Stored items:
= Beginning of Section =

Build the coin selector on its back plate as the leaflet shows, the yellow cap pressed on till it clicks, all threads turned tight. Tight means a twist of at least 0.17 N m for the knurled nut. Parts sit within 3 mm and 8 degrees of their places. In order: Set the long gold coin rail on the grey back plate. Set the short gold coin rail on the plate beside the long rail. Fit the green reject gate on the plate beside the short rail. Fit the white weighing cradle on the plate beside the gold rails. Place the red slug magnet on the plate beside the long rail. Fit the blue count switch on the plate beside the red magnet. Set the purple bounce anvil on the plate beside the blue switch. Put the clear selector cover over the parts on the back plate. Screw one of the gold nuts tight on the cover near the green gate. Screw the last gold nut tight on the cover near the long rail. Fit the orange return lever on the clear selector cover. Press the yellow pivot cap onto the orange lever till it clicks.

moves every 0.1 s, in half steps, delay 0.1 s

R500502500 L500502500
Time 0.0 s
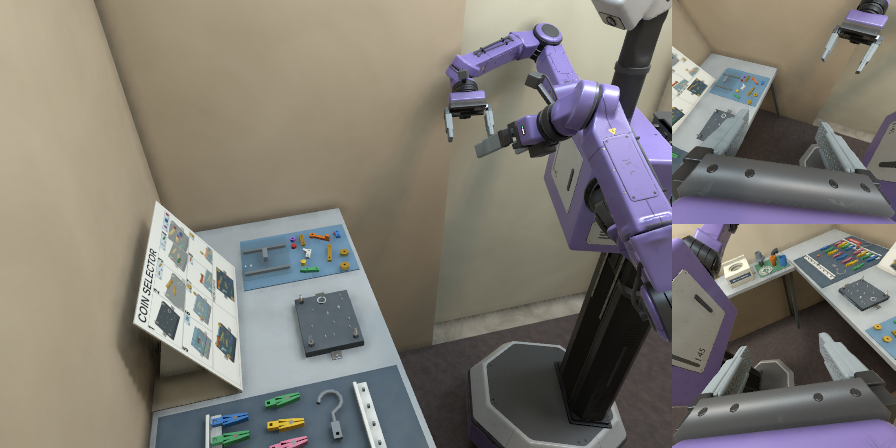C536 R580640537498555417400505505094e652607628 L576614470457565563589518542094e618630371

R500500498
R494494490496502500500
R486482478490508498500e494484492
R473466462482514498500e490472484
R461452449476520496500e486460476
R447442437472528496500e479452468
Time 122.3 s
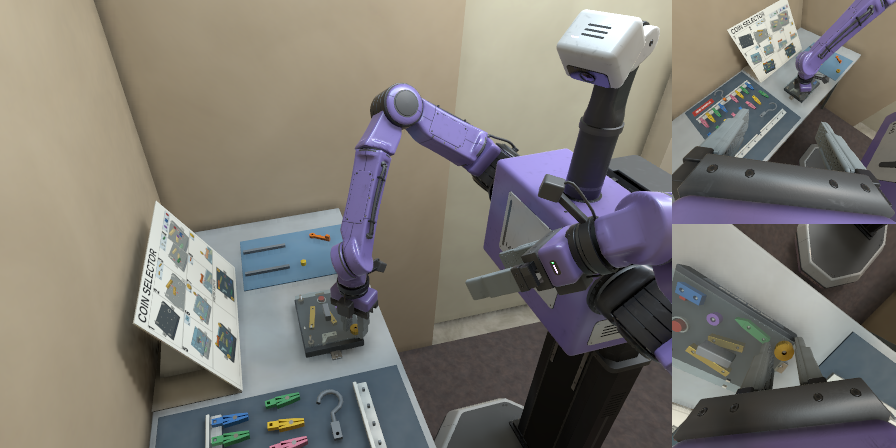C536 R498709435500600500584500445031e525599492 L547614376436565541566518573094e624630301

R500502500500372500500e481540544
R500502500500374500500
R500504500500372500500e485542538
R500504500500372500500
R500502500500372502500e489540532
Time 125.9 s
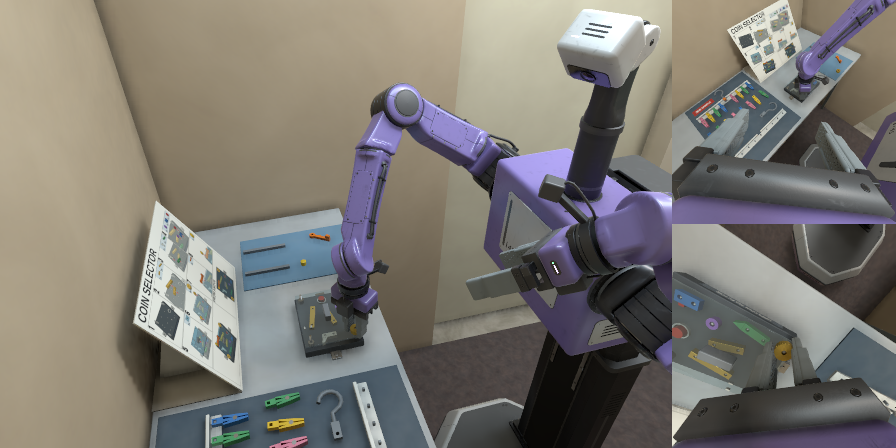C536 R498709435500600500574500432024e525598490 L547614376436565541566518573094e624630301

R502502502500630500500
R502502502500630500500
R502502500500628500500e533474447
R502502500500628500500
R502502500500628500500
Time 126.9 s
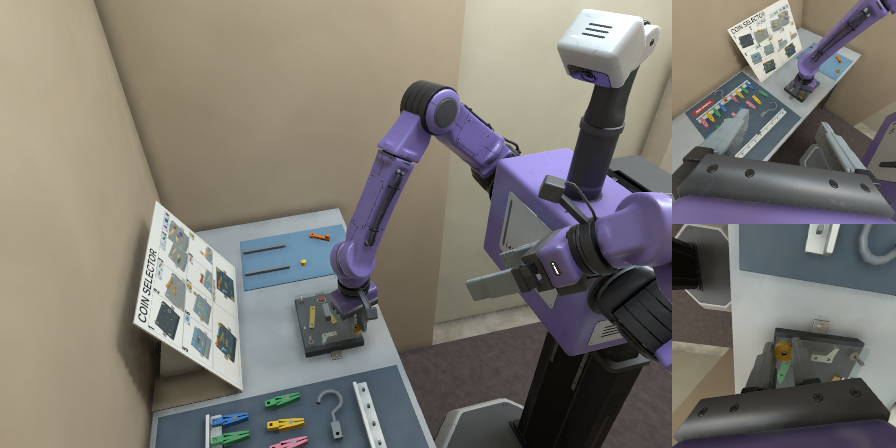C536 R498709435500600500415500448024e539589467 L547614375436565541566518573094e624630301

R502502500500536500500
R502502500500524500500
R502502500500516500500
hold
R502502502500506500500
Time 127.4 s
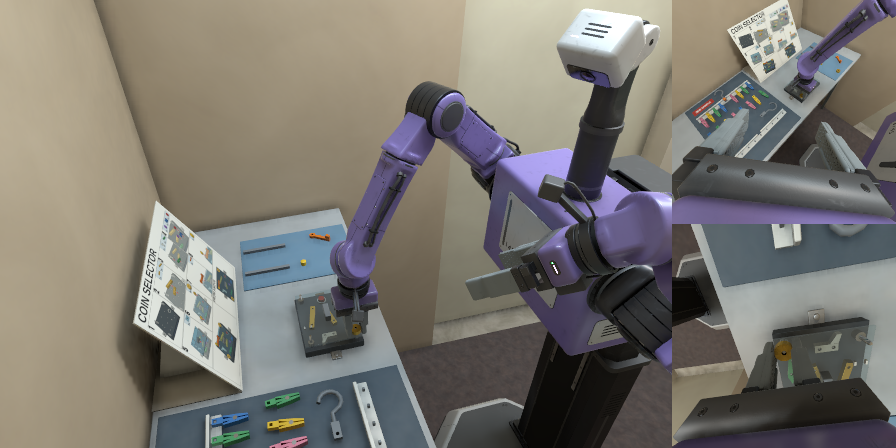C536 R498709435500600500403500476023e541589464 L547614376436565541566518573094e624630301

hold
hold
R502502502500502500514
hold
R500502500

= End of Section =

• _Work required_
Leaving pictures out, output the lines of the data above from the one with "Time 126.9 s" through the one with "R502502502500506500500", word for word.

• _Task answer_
Time 126.9 s
C536 R498709435500600500415500448024e539589467 L547614375436565541566518573094e624630301

R502502500500536500500
R502502500500524500500
R502502500500516500500
hold
R502502502500506500500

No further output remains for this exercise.